Lisa, it read, This key is to your Gringotts account. Your father and I have put a little money aside for your usage. There's enough in there for your school supplies, clothes, and a little extra for anything that happens to catch your eye. Love, Mom.

Lisa grinned. Her own Gringotts account! She would have to be careful not to spend it all at once, though the idea was tempting.

She changed out of her Muggle clothing, dressing instead in a simple black robe with gold trim. It made her feel more comfortable; she would probably blend in better in wizard clothes. She folded her supply list and placed it in her pocket, then slung her tiny purse over her shoulder and returned to the pub.

Tom was waiting there for her, standing next to a man in a lime green bowler hat.

"Lisa Emmons?" She nodded. "Excellent. I am Cornelius Fudge, the British Minister of Magic. Welcome to our country. Now, you'll be staying here until September the First, when you'll leave for school. Do not stray into the Muggle world, though I doubt you have any desire to do so anywayThis pub contains the entrance to Diagon Alley, which will provide everything for you during your stay. It is also where you can buy school supplies."

Lisa's head was spinning. She was slightly confused, but nodded anyway. Fudge continued talking.

"Now, if you'll follow me, I'll show you how to enter Diagon Alley." He stood up and walked through the crowd. Lisa followed him out into a small courtyard. A black trash can stood against a brick wall.

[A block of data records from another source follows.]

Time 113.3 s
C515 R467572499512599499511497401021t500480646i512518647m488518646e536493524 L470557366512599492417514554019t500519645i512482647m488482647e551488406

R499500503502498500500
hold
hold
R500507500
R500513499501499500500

"Watch closely. You'll take out your wand, like so, and tap the third brick from the left above the rubbish bin, like so." He tapped the brick three times with his wand. The bricks began to rearrange themselves, finally revealing an archway leading to a winding alley. At the end was a large white building that Lisa guessed was Gringotts.

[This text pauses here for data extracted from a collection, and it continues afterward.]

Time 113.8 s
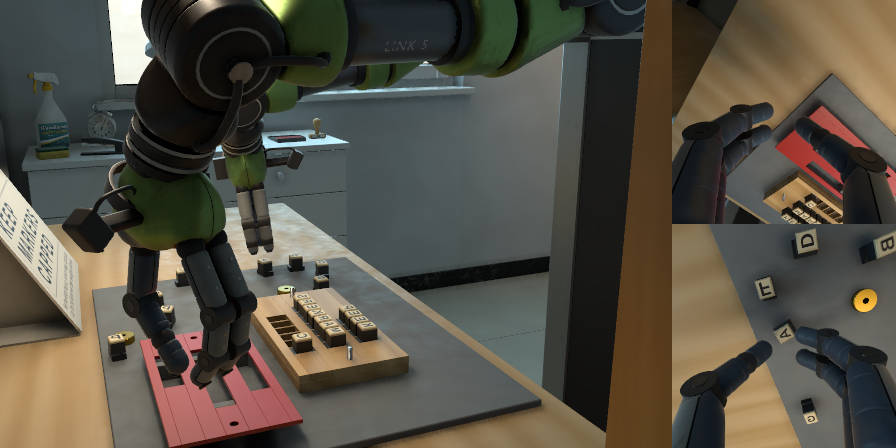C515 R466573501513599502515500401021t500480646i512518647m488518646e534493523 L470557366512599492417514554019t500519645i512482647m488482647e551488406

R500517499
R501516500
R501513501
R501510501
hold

"This is Diagon Alley. At the end, there, is Gringotts. Did you get the key?" Lisa held up the tiny golden key she'd found in her suitcase. "Good. Now, if you'll excuse me, there's something I need totake care of…"

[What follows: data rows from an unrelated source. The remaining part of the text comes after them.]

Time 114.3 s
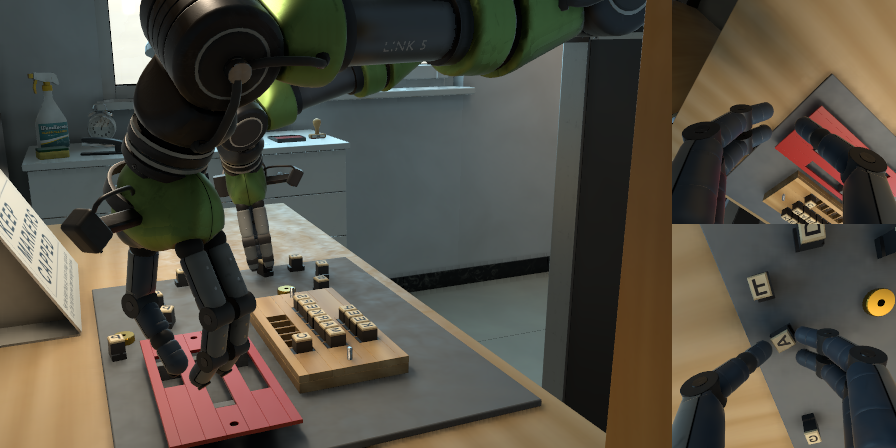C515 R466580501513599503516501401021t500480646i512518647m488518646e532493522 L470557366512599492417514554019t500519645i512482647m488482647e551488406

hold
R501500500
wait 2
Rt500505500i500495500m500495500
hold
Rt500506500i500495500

With that, Fudge bustled off, leaving Lisa to explore Diagon Alley.

First, she went to Gringotts—a rather obvious start, as she needed money to be able to buy things. The first goblin was available, so she went up to the stand. Her head barely reached the top, and she couldn't see over very well.

"Er—I need to make a withdrawal?" she said. The goblin nodded.

"Have you got the key?" he asked. Lisa handed him her key. "Vault three hundred and ninety seven, then. This way." He gave back the key and waved her down the row. She followed him through an archway to a small cart. They climbed in, Lisa looking nervous.

"Here we go!" The goblin sped the cart along the tracks. They moved deeper and deeper, speeding down steep hills and sharp turns. By the time they got to Vault three hundred and ninety seven, Lisa was a rather nice shade of green.

"Right then. Key?" She handed the goblin her key. He opened the vault door to reveal several piles of wizard gold, silver, and bronze. Lisa filled her purse and turned to go.

"Er—could we go a bit slower on the way back?" she asked. The goblin gave her an odd look. "Nevermind," Lisa mumbled, turning red from embarrassment. The goblin grumbled something. He motioned Lisa into the cart and they sped up, just as fast as before.

The bright sun nearly blinded Lisa when she walked out of the dark bank, but she soon adjusted. She had money and free run of the shops. Nothing could spoil this day for her.